Just watched Hair after a lapse of 20 years. It struck home. For those of us who tried to stand on the shoulders of the civil rights movement and fight the rule of privilege and power; who resisted the fascism of the Johnson/Nixon administrations; who now as veterans of civil wars fought the war in Vietnam every single day until finally the US beast died and fled; for all who said no in many different ways -- it's remarkable how unsuccessful we were. How large the real table was on which Treat danced. How driven the wizard behind the curtain. We were 20, 22, 24. We didn't know the nature of the enemy. The size of the monster who for the next thirty years and counting would continue to eat the world. How could we? Even with smoke and the bat (the bat!) in our hand, like Treat, we were too young, too middle class, too invested, too much a part of the actions we hated.

But there was a moment. As Andre Gregory observes in My Dinner With. . . , there was a moment or two somewhere back there in the late 60's and early 70's when perhaps we could have found something besides the yellow brick road.
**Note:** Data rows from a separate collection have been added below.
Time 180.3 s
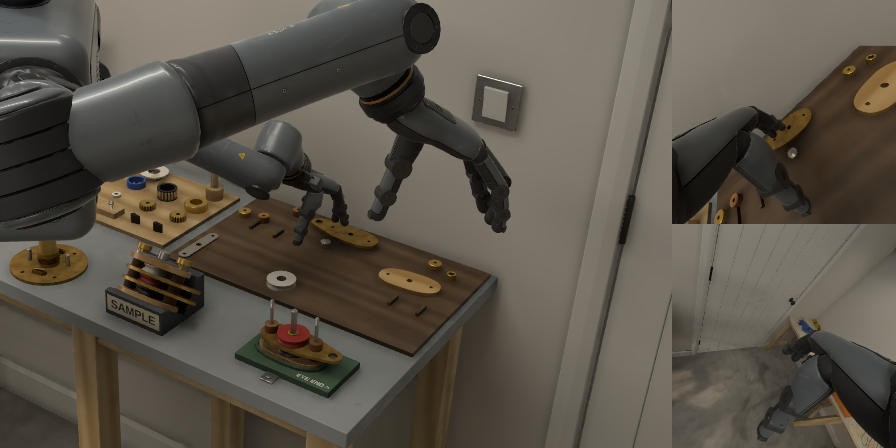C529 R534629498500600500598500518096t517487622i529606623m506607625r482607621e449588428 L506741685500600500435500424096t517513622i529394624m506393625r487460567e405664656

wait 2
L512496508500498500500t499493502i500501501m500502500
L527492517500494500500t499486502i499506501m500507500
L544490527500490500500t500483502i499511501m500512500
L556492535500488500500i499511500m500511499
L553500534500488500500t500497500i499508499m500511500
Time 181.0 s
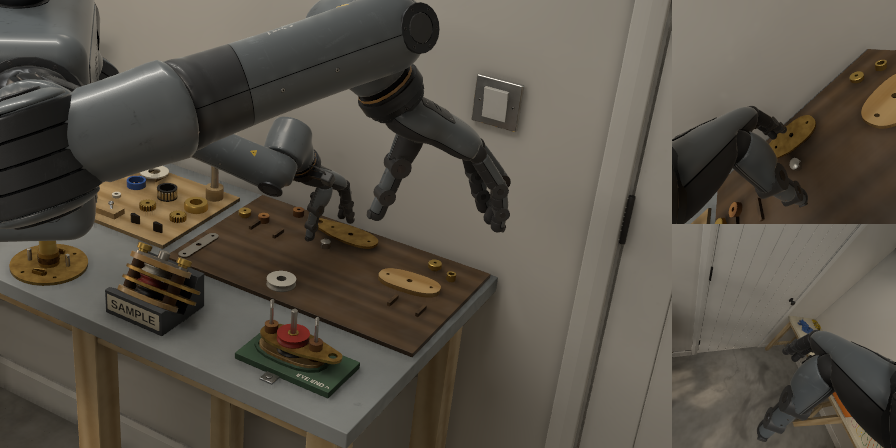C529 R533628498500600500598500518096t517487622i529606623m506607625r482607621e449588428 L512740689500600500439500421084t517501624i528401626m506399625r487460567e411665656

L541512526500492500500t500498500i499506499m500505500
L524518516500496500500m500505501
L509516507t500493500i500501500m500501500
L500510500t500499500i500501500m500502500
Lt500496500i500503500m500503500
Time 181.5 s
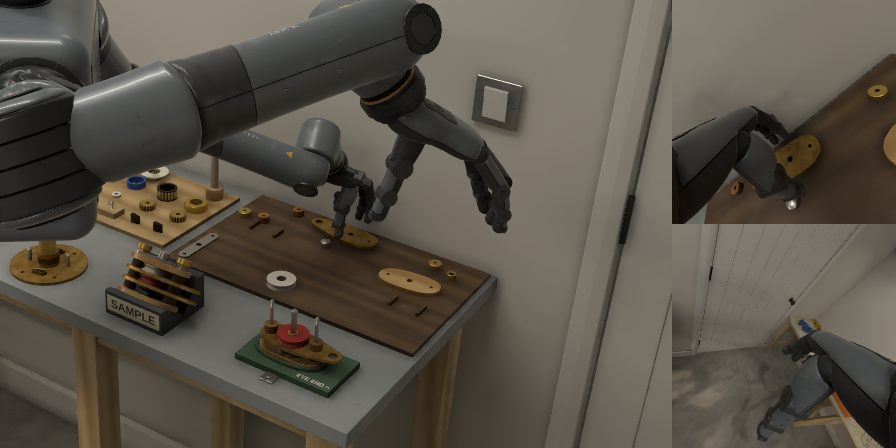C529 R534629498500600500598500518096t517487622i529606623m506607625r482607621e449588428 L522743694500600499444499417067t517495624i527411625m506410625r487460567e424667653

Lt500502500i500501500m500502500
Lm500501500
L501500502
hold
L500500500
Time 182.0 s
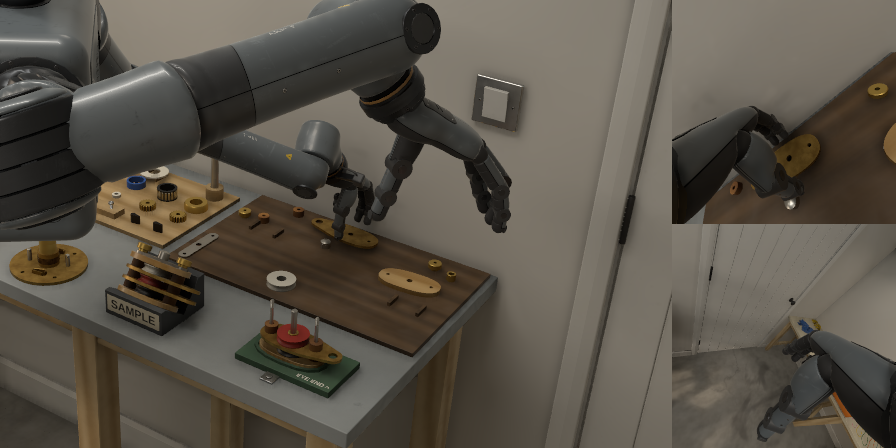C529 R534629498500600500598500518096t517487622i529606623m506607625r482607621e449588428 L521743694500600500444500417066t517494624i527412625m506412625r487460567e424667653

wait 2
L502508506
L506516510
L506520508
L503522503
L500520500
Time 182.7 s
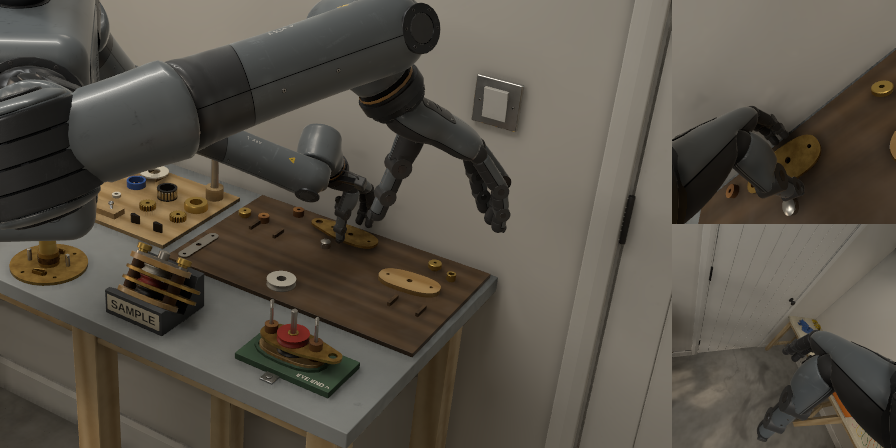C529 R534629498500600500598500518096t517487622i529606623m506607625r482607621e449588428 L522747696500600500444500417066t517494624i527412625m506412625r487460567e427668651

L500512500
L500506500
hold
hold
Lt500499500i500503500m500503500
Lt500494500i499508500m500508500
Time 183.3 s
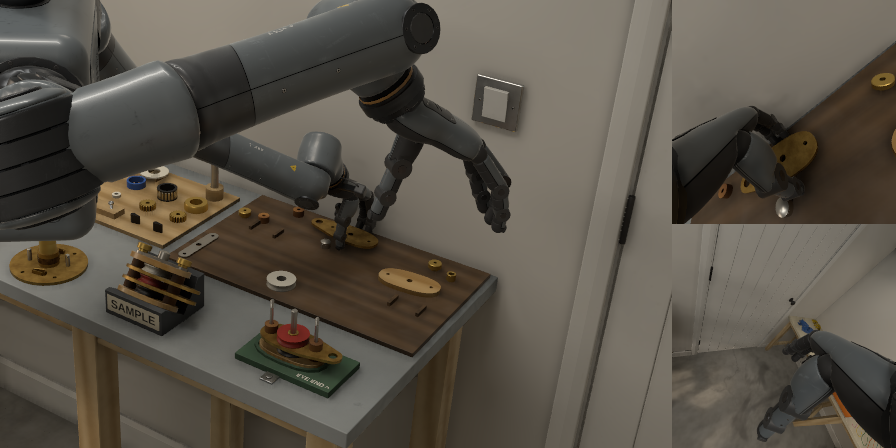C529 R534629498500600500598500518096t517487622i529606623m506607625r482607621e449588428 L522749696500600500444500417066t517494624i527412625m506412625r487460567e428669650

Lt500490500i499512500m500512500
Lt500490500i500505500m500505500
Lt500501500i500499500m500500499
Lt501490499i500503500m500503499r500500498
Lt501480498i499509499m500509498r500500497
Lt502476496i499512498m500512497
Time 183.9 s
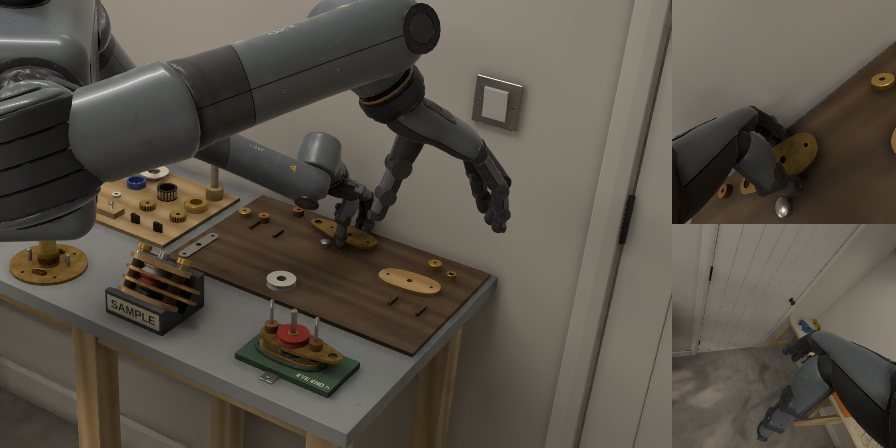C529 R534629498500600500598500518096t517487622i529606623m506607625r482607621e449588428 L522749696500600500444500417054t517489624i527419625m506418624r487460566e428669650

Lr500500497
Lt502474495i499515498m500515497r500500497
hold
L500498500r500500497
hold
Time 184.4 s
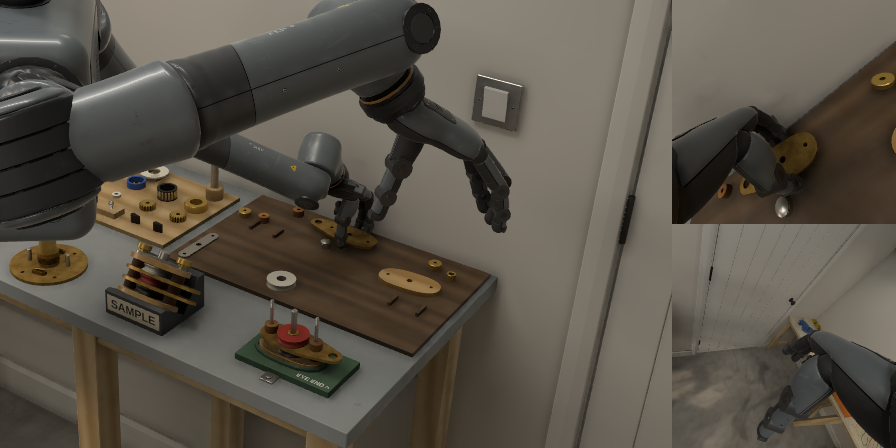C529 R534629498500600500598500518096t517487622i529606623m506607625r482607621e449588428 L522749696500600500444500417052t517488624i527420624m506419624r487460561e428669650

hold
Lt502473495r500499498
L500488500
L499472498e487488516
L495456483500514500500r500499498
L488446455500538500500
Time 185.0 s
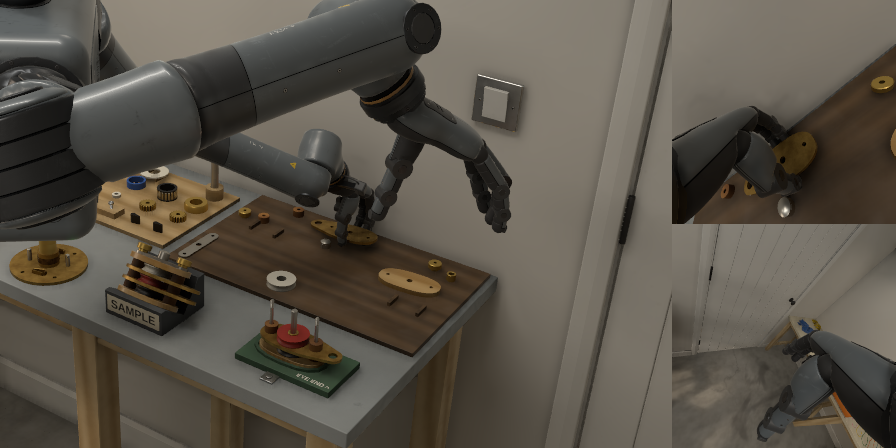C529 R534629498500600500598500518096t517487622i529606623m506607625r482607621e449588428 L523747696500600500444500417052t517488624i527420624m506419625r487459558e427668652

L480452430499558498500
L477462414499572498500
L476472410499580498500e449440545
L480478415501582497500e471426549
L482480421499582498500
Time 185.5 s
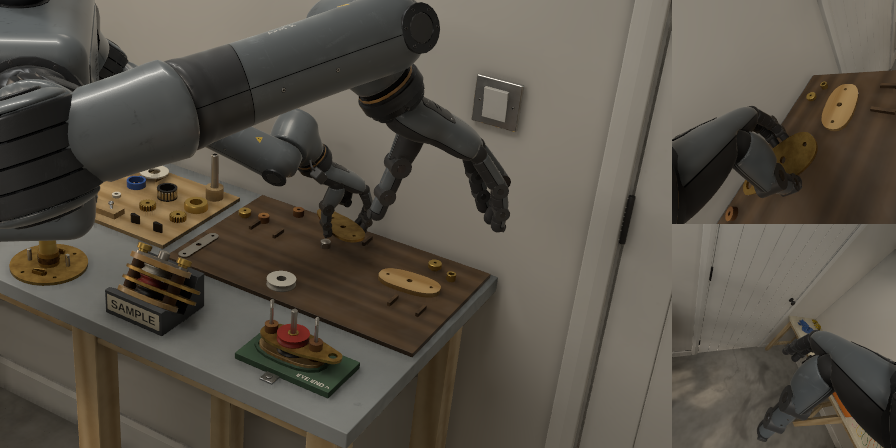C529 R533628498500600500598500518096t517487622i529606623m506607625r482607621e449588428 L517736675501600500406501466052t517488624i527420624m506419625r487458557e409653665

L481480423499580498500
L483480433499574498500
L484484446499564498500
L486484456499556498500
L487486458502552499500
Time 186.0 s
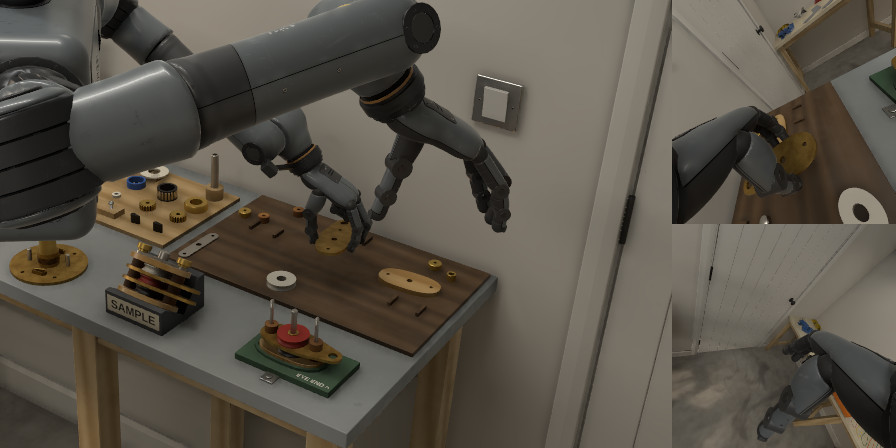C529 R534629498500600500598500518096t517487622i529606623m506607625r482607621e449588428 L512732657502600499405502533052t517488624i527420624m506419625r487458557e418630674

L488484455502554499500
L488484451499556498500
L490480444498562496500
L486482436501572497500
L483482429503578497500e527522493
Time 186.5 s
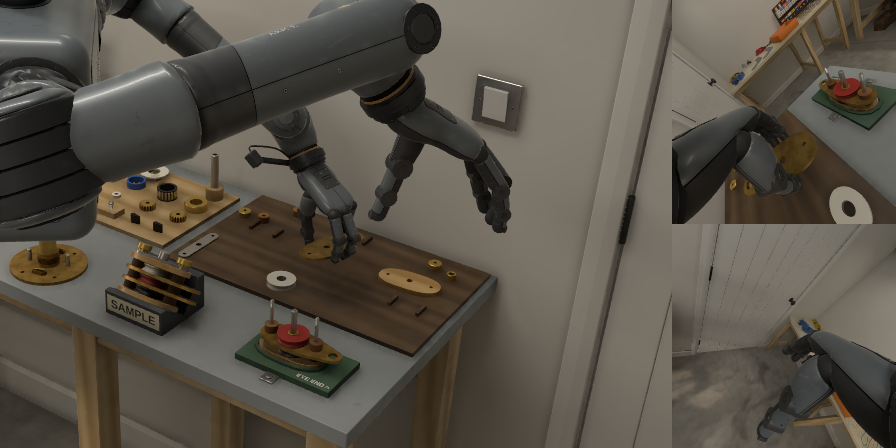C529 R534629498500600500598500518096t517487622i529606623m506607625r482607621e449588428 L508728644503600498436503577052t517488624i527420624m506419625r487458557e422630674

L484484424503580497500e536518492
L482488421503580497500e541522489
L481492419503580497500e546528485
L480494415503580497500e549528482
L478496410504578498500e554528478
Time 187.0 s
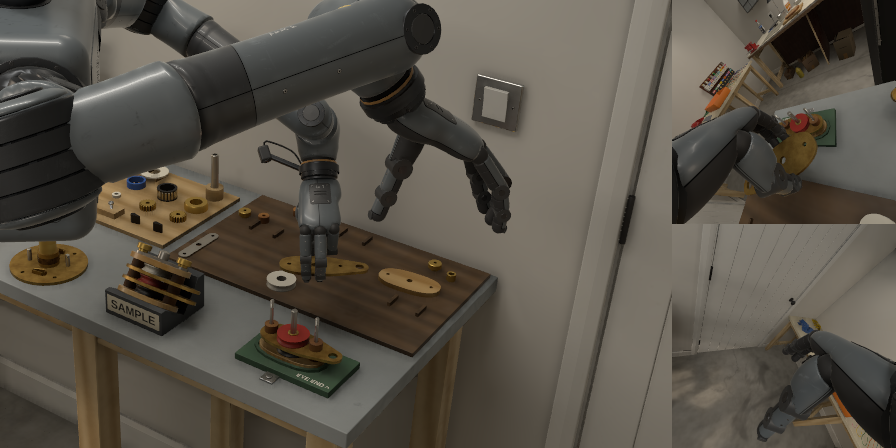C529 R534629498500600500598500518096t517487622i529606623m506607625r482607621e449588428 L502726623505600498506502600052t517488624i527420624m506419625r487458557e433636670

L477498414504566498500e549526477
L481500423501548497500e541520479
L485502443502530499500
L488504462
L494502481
Something not fueled by Bechtel, prisons, Enron, and Dick. Something collaborative. Something innocent and critical at once. Something with dance.

But we missed it. Like Kong bending a girder, the "revolution" was turned in on itself. Into sexism. Racism. Homophobia. And class crushing politics. Until we got to "W". Treat would have hated "W". And Iraq and the pathological lies. If they were in that film. Then. But the moment passed and "W" was almost inevitable. Comprehensive incompetence riding the drunken, raging bull into estuaries, children's lives, and China shops.

We should have done something more. Something better. But we clearly didn't know what.

Now what?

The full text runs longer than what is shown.